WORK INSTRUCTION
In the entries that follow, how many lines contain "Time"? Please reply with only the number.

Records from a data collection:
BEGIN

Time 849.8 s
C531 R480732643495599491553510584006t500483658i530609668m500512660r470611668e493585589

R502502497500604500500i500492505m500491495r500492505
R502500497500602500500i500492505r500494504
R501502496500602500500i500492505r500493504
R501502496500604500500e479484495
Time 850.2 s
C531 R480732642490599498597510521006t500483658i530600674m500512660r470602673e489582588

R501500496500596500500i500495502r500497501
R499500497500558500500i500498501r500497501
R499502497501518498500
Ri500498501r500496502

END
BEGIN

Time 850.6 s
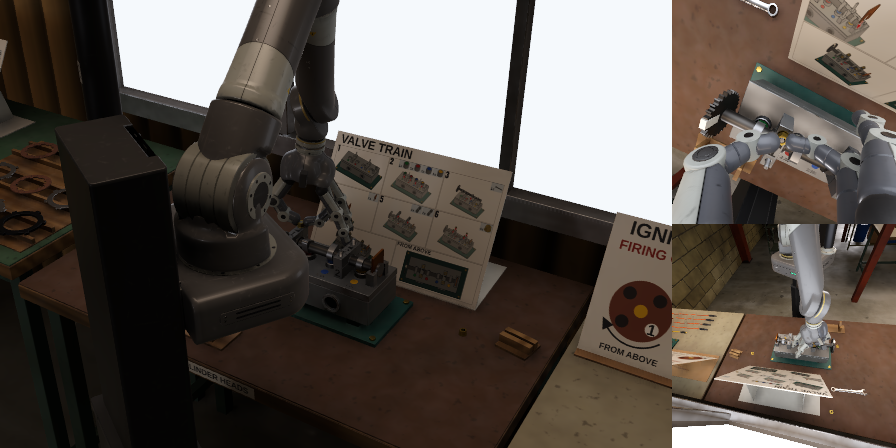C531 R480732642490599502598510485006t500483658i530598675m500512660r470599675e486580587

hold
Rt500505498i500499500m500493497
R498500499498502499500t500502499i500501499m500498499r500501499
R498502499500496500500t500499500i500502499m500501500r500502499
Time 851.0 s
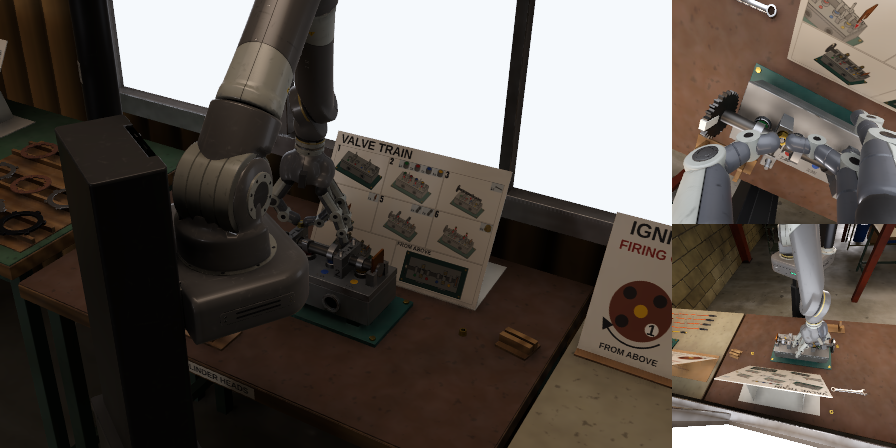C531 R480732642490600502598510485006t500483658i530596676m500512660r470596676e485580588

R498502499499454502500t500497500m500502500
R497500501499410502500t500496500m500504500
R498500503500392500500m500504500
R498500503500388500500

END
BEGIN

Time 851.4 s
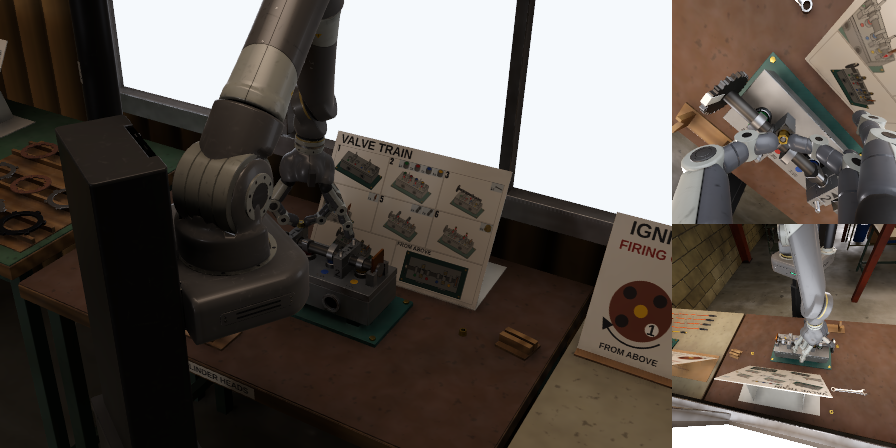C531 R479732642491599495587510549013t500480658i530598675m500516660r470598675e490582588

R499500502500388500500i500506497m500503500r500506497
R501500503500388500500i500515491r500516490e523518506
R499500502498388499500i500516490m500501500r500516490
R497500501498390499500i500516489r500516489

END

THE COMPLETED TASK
5